Do we then need to stop practicing as architects? No!
Recognizing that current architectural practice is inextricable from capitalist processes can inject political discourse back into the discipline. Many architects, artists and designers are beginning practices that reject unrealizable utopianism and instead take on existing systems of power. These practices seek to understand and illuminate systems of power in order to change them. A project that attempts to enact such change, from outside of architecture, is Strike Debt! a project started by artists that effectively intervenes in the U.S. debt system.
This project points towards the potential of designing actions that are intentionally shaped by political forces and in turn are designed to push back on those forces. The Storefront was filled to capacity for this event, showing that architects, in fact, want to engage in critical political discourses. Perhaps this also signalled a clear dissatisfaction with the notion that we can do nothing in the face of a complex global capitalist system.
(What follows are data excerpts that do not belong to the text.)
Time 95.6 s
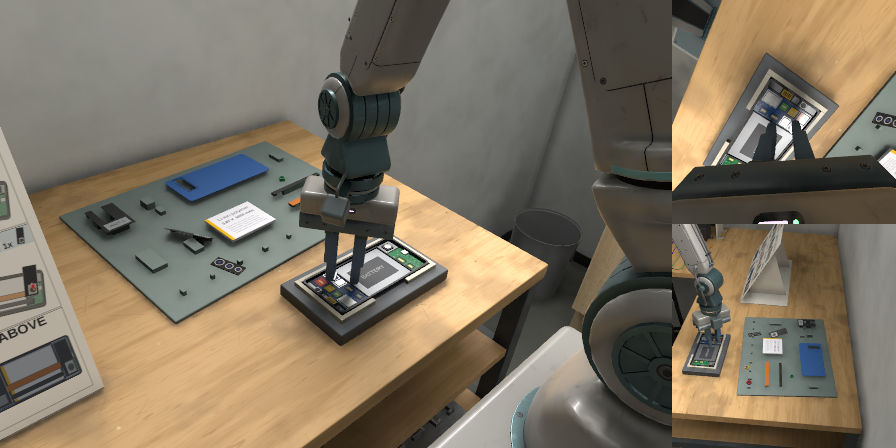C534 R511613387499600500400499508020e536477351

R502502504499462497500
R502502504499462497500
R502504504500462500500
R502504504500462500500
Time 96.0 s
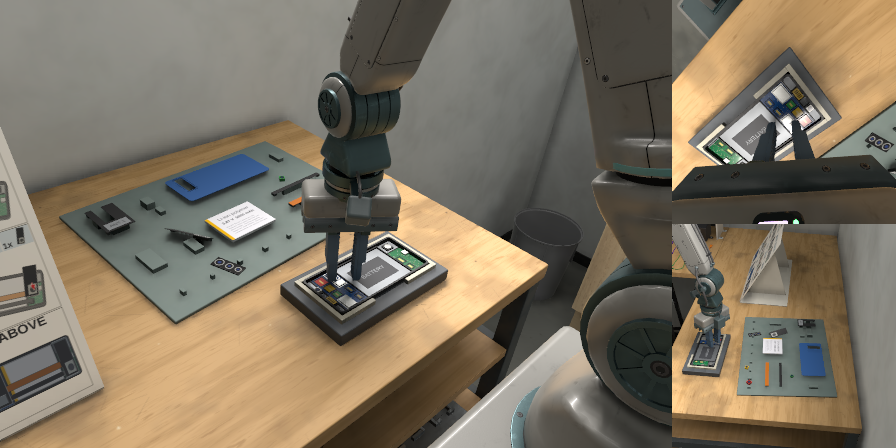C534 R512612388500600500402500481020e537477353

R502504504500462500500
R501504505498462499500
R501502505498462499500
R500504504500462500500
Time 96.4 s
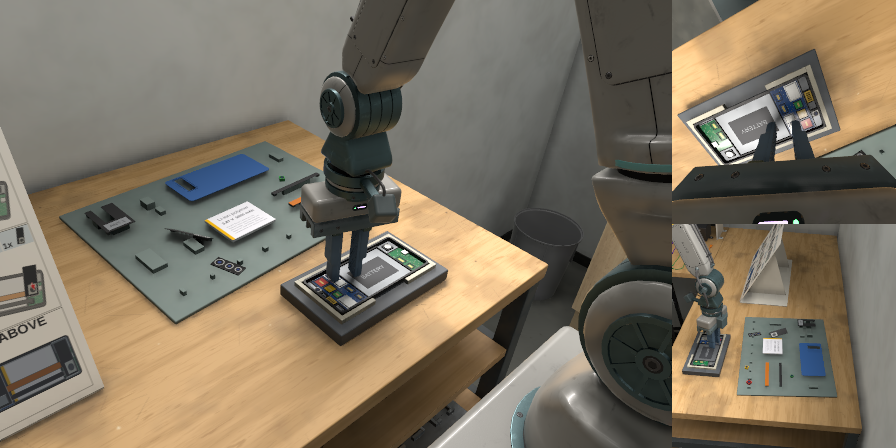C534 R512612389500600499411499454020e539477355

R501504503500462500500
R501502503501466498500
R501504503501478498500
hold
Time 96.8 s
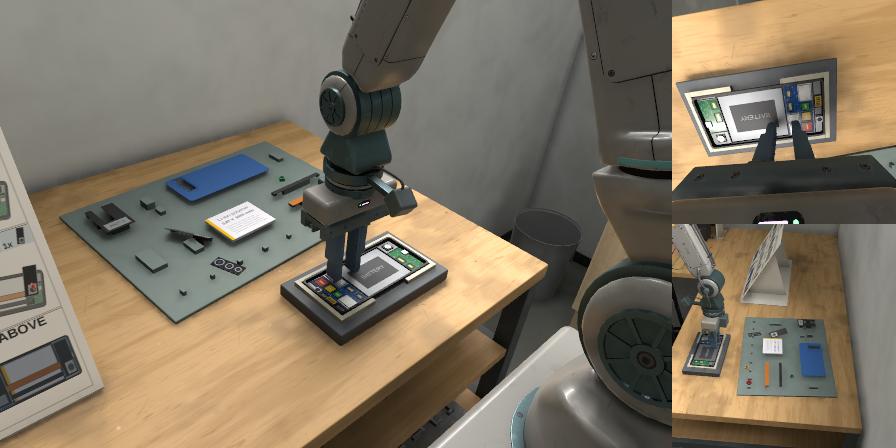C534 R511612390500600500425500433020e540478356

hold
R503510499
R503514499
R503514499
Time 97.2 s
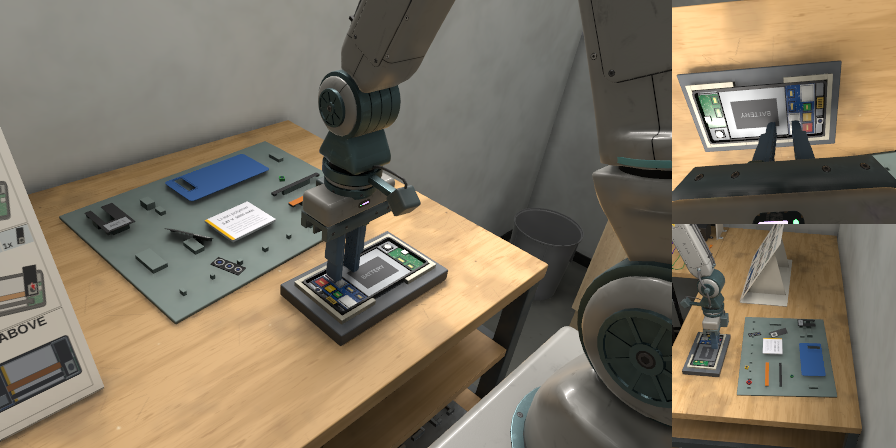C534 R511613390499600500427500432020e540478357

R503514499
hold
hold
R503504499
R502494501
A reaction against the notion that we cannot act critically on the city. There may be a time for a more fully utopian moment — for a revolution —but for now we can use design to illuminate systems of power and strategically act on them.
BY QUILIAN RIANO
11.13.13 UPDATE: The conversation has continued on the comments sections of the Quaderns post and over several days in twitter with many voices joining. During the many great discussions I was reminded of Keller Easterling’s excellent essay “out-maneuvered by stupidity’s agility” in “Did Someone Say Participate?” In that essay Easterling says the following about the potential role of architecture in the current political environment:
Righteous political resistance, sure of its central principles, strangely resembles the righteous tautologies of stupidity itself. Righteousness even fuels stupidity’s tendency to symmetrical deadlock. Moreover, the principled stances of political resistance are out-maneuvered by stupidity’s agility with multiple fictions. Certainly some of the classic powers associated with the proletariat apply to a worker who no longer exists. A resistance that protects authentic locality not only protects an impossible fiction in a world where capital is flowing in all directions, and sets up future targets for abuse. Yet just as the utopia of the park turns into its supposed opposite — a ubiquitous condition — so the state of political immunity and exception may turn into its opposite: resistance. Exception, as its alternately understood to mean a temporary or unique opportunity, can create both interior and exterior conditions that place the park in the crosshairs of the political conflict that it attempts to banish. These opportunities may be most effective not when they righteously and officially square up to the problem, but when they invent an ingenious ricochet that changes the terms of the situation.
In this light, tools like architecture and urbanism, which seem to be innocent of political dealings, may be particularly well suited to send in a new technology or logistical wrinkle — one that tips the power of the lockdown towards other political contingencies. Resistance too may adopt stupidity’s agility to manipulate and confound the world’s most abusive situations – if it is too smart to be right.